New features and improvements in automatic voice translation have made it possible to accomplish much more, cover more languages, and work with more input formats. However, crucial capabilities that make machine-mediated communication feel natural compared to human-to-human conversation are currently missing from large-scale automated voice translation systems.
A new Meta AI study presents a set of models that can stream expressive and multilingual translations from beginning to end. The researchers started by presenting SeamlessM4T v2, an upgraded version of the SeamlessM4T model that is multimodal and supports nearly every language. This improved model, which uses a more recent version of the UnitY2 framework, was trained with linguistic data that had fewer resources. With the expansion of SeamlessAlign, a whopping 76 languages’ worth of data—114,800 hours—is automatically aligned. The two most recent models, SeamlessExpressive and SeamlessStreaming, are based on SeamlessM4T v2. With SeamlessExpressive, users can translate while keeping all vocal inflections and styles.

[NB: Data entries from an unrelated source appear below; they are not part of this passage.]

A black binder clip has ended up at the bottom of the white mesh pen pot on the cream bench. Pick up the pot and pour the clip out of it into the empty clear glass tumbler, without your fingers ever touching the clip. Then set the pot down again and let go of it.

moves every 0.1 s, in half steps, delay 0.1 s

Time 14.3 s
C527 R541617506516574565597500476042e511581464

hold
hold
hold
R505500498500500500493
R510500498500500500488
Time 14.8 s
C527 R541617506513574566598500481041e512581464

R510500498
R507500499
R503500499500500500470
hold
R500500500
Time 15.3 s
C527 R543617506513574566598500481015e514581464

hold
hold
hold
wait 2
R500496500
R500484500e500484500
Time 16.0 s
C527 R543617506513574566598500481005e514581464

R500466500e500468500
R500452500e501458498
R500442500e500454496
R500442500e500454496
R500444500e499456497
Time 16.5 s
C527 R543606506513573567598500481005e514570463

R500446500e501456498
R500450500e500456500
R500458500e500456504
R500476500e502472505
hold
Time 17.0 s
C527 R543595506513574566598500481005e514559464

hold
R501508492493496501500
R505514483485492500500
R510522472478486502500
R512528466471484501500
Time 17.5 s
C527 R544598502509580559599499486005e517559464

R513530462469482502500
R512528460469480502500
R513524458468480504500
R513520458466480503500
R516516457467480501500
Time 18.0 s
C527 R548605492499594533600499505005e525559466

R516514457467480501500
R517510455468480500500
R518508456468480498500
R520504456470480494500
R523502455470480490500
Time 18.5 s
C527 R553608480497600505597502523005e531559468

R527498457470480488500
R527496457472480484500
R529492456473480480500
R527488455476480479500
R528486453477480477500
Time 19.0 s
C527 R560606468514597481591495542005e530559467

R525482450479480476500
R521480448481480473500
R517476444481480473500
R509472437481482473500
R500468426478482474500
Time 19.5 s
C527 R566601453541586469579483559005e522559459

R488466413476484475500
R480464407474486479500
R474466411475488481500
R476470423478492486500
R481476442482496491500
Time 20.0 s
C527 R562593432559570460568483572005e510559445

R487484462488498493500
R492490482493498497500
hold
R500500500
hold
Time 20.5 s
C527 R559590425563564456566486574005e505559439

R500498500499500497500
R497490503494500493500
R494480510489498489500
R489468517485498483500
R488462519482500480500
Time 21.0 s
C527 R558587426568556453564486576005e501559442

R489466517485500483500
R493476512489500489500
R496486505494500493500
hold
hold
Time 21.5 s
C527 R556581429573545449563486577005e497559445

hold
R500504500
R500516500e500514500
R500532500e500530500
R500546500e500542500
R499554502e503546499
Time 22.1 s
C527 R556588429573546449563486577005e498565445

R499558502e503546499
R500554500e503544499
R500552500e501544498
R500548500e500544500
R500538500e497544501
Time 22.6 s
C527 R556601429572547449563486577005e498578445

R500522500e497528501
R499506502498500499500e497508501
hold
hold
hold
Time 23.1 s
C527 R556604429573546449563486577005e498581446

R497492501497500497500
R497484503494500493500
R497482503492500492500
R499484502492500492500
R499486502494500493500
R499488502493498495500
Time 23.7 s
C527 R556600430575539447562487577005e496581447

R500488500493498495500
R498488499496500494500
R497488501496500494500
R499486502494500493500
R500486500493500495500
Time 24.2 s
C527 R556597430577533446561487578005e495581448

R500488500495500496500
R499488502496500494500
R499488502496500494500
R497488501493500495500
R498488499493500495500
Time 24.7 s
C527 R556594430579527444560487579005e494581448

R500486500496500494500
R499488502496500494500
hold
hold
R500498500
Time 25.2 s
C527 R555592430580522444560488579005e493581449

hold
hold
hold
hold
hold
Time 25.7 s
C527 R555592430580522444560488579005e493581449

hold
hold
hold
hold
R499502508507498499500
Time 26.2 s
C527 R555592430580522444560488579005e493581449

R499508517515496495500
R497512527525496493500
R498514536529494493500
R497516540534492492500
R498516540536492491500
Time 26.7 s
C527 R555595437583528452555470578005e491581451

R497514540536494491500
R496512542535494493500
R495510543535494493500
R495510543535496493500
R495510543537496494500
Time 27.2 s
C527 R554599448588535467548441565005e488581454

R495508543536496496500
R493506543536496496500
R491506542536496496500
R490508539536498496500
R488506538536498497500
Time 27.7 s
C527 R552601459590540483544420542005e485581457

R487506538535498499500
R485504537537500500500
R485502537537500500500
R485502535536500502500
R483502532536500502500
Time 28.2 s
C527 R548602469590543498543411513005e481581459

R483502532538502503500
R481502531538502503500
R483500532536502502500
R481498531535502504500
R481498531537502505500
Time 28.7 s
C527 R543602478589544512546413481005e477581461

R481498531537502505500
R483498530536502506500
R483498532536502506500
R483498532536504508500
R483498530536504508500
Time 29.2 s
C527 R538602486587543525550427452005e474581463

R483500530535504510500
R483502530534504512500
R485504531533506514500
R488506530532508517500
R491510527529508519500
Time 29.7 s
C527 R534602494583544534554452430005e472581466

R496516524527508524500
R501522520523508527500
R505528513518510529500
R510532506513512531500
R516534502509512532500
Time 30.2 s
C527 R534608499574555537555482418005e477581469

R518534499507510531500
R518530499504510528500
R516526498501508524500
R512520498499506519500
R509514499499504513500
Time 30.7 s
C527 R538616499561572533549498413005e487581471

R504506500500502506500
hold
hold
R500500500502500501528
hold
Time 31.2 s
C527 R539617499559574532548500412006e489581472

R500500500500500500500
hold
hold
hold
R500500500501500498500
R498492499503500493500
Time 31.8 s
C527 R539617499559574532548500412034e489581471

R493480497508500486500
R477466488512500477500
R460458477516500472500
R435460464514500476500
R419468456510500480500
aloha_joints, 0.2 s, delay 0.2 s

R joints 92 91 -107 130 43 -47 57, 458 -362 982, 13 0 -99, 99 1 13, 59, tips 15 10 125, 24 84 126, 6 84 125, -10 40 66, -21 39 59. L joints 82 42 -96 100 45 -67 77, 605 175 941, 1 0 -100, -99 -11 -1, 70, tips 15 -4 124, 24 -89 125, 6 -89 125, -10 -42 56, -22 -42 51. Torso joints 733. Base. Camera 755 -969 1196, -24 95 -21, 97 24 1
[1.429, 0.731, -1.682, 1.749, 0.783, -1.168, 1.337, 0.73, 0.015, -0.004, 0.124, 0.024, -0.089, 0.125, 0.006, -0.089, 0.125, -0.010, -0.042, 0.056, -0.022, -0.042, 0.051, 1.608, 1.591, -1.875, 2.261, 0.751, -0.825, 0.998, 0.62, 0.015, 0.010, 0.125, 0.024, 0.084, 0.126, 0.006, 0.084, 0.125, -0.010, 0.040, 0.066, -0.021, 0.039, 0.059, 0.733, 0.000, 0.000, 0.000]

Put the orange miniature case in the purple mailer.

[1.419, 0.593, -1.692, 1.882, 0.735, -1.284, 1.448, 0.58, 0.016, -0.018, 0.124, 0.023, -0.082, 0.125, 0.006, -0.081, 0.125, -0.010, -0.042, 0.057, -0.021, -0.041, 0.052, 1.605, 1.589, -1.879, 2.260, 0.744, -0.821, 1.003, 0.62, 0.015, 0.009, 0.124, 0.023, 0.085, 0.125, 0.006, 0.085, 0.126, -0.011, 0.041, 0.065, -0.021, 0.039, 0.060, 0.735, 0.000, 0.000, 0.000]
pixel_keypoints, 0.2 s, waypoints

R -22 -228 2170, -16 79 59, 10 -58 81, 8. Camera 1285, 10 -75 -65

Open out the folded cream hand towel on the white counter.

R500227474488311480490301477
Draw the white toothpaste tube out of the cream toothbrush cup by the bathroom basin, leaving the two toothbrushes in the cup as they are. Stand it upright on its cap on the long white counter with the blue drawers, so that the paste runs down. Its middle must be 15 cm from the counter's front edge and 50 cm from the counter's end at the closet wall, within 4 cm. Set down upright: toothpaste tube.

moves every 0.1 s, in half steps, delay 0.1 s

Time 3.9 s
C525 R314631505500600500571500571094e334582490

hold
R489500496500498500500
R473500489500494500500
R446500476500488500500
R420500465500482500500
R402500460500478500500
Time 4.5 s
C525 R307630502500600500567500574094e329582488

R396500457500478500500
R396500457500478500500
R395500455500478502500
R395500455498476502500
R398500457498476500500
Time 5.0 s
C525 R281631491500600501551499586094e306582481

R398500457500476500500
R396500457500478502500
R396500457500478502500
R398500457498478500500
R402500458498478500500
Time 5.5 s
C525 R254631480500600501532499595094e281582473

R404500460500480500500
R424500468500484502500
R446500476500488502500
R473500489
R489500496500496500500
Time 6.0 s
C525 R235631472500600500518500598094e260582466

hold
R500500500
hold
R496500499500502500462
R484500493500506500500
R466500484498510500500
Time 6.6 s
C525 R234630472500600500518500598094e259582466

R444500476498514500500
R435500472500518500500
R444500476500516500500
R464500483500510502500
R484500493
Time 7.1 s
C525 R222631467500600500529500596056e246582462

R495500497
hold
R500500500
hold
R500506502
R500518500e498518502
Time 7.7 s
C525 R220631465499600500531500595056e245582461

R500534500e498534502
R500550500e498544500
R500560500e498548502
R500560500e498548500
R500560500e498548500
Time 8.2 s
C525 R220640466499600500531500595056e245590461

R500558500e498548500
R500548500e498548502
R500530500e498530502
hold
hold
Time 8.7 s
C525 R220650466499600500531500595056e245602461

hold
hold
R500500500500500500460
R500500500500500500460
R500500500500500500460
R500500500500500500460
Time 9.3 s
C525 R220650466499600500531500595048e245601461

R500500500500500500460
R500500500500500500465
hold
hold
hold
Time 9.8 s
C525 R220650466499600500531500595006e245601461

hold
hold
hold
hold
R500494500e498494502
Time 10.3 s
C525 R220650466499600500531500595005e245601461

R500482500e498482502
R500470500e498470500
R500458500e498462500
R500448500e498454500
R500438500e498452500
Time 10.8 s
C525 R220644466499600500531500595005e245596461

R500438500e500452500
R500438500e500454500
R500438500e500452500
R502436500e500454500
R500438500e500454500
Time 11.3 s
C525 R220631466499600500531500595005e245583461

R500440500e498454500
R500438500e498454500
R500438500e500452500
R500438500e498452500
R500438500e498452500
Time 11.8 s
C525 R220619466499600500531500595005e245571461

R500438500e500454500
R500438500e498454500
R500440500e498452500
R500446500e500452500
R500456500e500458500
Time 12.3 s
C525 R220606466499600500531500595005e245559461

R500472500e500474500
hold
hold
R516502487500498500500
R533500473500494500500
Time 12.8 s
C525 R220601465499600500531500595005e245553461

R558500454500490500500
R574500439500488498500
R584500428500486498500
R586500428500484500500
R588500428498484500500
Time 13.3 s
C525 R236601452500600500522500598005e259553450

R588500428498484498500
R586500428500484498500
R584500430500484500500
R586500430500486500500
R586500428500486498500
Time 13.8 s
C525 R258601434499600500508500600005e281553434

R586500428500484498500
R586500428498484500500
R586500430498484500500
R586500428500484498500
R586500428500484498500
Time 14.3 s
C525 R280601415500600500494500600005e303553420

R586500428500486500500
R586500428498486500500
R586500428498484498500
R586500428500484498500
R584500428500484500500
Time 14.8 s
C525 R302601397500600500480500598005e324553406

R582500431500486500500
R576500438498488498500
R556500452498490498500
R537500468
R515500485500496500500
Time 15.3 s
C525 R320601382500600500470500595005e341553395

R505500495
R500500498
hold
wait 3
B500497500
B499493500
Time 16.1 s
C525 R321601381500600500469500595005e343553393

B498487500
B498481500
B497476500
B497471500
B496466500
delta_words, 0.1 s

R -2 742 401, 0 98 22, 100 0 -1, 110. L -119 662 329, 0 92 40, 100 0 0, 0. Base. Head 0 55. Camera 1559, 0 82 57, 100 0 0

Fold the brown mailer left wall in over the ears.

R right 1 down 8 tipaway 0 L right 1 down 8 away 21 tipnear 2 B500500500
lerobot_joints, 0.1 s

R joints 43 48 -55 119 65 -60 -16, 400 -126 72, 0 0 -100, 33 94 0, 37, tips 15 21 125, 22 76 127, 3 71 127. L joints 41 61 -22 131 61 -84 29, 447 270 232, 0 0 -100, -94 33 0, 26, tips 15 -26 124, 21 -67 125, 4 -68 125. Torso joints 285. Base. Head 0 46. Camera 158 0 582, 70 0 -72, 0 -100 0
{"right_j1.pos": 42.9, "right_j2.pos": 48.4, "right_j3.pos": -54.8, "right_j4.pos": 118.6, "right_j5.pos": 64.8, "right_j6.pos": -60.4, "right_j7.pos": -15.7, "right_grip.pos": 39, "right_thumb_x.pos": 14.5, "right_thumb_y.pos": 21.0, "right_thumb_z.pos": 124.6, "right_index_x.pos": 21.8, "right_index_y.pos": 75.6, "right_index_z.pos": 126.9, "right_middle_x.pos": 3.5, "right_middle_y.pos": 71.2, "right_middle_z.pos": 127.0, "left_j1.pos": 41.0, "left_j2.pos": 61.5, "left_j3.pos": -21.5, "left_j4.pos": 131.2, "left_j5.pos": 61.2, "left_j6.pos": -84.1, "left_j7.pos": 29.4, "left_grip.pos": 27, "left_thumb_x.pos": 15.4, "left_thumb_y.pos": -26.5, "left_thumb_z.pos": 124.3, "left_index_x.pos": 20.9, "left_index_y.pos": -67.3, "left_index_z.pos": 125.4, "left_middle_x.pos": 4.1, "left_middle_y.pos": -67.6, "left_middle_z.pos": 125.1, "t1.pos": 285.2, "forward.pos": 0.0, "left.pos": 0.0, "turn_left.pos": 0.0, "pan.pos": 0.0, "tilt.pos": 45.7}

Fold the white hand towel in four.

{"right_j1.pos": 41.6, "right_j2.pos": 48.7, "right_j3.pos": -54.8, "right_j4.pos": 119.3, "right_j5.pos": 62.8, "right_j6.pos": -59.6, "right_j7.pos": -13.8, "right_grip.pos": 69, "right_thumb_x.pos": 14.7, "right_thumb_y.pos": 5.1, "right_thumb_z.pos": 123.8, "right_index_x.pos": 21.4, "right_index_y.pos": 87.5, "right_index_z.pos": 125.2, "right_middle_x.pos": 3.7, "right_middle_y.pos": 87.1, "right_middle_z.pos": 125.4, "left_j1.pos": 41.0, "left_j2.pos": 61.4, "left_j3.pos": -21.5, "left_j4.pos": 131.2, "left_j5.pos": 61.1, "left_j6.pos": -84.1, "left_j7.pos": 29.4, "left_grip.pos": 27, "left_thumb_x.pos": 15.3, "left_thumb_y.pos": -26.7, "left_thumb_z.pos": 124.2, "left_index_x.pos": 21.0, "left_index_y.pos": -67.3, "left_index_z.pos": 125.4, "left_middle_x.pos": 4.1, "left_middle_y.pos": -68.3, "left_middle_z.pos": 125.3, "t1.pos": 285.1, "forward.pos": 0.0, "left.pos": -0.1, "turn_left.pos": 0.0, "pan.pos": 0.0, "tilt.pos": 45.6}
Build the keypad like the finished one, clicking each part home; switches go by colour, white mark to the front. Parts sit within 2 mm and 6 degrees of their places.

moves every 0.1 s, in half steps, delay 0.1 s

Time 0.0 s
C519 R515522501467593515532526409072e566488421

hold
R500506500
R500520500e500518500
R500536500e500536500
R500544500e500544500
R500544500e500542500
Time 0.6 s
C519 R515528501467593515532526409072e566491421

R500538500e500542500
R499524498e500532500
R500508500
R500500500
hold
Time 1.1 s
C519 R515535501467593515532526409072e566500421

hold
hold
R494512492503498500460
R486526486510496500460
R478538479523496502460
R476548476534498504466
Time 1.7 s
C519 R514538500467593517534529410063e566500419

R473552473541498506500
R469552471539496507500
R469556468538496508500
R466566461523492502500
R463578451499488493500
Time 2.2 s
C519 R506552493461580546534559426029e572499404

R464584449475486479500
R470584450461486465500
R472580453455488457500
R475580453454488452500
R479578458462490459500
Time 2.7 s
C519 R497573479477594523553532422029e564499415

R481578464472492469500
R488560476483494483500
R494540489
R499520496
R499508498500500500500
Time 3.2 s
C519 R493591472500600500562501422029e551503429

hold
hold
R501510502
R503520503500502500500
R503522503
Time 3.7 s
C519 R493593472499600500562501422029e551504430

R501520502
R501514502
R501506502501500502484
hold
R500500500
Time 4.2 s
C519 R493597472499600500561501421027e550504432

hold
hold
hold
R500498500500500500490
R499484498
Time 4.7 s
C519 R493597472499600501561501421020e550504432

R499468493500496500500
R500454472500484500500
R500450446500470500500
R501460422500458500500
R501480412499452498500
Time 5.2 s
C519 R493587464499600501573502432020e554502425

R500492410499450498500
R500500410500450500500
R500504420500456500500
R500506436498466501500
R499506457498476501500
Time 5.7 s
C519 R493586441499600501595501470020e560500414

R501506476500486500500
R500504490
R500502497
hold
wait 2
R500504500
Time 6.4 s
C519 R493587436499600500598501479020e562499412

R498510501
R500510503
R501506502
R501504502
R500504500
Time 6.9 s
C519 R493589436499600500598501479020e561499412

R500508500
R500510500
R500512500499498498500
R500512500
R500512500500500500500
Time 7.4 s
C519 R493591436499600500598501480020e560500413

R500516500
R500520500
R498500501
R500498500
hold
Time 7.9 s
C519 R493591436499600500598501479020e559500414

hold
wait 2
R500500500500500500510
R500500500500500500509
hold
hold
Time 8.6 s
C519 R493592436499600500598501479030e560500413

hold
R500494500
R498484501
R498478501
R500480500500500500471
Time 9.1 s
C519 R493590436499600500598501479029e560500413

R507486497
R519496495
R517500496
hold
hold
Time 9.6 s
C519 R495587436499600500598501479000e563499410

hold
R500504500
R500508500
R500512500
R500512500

Meta’s study preserves the style of one’s voice while addressing certain underexplored features of prosody, such as speech pace and pauses, which have been neglected in prior expressive speech research attempts. Regarding SeamlessStreaming, the proposed model doesn’t wait for the source utterances to finish before producing low-latency target translations; instead, it uses the Efficient Monotonic Multihead Attention (EMMA) technique. With SeamlessStreaming, the first of its type, many source and target languages can simultaneously have their speech-to-text translations done.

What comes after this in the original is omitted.